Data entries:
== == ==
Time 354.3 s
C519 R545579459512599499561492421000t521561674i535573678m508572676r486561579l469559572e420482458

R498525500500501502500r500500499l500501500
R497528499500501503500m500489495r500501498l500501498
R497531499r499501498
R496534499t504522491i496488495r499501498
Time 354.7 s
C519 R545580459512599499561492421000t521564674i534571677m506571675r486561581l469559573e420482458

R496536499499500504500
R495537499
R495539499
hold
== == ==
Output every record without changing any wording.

Time 354.3 s
C519 R545579459512599499561492421000t521561674i535573678m508572676r486561579l469559572e420482458

R498525500500501502500r500500499l500501500
R497528499500501503500m500489495r500501498l500501498
R497531499r499501498
R496534499t504522491i496488495r499501498
Time 354.7 s
C519 R545580459512599499561492421000t521564674i534571677m506571675r486561581l469559573e420482458

R496536499499500504500
R495537499
R495539499
hold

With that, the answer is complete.